Wednesday, February 01, 2006

Against Interprative Colonialism

The approach taken in course lectures toward Japanese civilisation is a diffident one: I defer to the possibility that Japan and the West are different civilisations and accordingly have fundamentally different assumptions.

My acceptance of necessary humility in scholarly engagement with civilisations different from my own was born of my study of, and subsequent teaching courses in, the debate between Francis Fukuyama's End of History thesis and Samuel Huntingdon's counter-thesis on the Clash of Civilisations.

Stated with brutal brevity, Fukuyama argues that Hegel's doctrine of the historical dialectic has been proven true, that the West has attained a free-market economy and free and open democratic elections which, being the desire of all people everywhere, has begun the end of history: i.e. the end of the progress of all civilisations toward universal human freedom. Huntingdon, in opposition, cites Arnold Toynbee, and argues that civilisations, being different from top to bottom, can not only never unite but are certain to and fight in perpetuity.

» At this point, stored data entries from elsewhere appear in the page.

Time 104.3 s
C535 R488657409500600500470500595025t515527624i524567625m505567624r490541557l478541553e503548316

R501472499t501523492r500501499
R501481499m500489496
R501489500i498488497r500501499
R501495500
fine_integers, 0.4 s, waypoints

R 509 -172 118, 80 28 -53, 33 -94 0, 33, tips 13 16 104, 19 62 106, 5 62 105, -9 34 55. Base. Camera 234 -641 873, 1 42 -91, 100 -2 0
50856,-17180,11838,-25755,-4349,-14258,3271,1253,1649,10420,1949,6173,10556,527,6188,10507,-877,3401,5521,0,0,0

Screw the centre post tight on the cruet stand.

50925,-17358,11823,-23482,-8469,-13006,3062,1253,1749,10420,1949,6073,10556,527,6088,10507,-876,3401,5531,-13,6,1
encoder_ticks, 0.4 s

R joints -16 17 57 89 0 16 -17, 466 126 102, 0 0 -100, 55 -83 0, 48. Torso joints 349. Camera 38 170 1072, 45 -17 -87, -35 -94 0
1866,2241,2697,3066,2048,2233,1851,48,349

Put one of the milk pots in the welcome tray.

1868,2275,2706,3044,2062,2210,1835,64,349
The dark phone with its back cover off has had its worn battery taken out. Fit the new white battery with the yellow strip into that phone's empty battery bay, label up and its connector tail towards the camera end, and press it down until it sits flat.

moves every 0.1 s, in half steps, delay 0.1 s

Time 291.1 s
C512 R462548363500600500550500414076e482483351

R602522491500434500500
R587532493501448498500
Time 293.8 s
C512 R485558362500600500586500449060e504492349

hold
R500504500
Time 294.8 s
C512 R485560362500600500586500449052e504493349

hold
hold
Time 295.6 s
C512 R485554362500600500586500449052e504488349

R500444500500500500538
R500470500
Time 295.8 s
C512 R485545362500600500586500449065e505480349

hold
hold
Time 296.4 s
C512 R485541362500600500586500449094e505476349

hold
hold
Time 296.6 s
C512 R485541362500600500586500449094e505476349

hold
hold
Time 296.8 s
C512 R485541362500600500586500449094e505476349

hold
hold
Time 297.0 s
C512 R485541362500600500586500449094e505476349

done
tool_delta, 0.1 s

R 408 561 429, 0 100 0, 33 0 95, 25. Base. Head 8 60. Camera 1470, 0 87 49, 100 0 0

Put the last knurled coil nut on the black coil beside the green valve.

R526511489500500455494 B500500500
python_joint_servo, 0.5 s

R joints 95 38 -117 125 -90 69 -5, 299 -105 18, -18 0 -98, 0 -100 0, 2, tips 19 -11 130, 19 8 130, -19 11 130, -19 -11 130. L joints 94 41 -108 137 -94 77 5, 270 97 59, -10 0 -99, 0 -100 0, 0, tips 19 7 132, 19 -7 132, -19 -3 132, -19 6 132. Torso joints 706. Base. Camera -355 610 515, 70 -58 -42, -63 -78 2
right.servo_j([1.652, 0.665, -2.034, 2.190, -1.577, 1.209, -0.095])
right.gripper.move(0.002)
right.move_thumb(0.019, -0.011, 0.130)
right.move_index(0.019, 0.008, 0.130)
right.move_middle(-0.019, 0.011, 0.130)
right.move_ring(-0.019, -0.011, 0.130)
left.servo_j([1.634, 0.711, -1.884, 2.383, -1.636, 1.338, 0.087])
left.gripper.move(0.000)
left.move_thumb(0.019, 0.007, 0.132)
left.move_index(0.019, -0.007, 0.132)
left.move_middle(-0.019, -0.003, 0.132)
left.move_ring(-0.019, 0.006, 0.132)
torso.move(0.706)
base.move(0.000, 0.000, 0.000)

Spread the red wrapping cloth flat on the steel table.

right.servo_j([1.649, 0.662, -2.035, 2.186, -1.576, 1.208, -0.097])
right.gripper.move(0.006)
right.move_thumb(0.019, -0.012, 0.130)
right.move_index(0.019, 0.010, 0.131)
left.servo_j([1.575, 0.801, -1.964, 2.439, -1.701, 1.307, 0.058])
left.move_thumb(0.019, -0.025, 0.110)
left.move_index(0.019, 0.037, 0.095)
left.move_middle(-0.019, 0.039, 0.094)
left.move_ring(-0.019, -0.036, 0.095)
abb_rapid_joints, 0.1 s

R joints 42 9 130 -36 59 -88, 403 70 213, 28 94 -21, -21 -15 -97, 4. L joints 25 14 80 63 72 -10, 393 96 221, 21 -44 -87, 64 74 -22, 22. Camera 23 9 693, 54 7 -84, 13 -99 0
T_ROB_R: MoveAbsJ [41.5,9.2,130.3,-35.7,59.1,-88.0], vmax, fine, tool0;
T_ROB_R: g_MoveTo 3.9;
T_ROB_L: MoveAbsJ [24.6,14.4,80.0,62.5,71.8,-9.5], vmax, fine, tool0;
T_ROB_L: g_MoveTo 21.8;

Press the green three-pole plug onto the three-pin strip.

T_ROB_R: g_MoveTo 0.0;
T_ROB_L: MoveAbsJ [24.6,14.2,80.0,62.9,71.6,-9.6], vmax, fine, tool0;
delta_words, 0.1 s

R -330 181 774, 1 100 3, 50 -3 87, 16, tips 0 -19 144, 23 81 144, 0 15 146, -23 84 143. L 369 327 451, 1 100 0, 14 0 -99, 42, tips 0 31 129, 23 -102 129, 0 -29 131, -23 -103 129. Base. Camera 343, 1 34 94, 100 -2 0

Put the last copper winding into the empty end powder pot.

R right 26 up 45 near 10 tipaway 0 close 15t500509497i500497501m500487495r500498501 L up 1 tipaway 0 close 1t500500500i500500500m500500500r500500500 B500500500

Oviously, the current violence within the Islamic civilisation in response to a Danish newspaper's polemical statement in affirmation of free speech and freedom of the press is clear support, prima facie, for Huntingdon. Indeed, if you follow this link to a real media clip from Canada's state television station, you will hear an English moslem announce that their violence is a declaration of a "clash of civilisations."

As this picture, and this, and this, and this show, civilisation clashes are real: indeed, Huntingdon states outright that they are frequently bloody and to the death.

Update:
Indeed, judging from moslem comments such as these printed in the Toronto Globe & Mail, Huntingdon must be these days in present danger of a terminal smugness.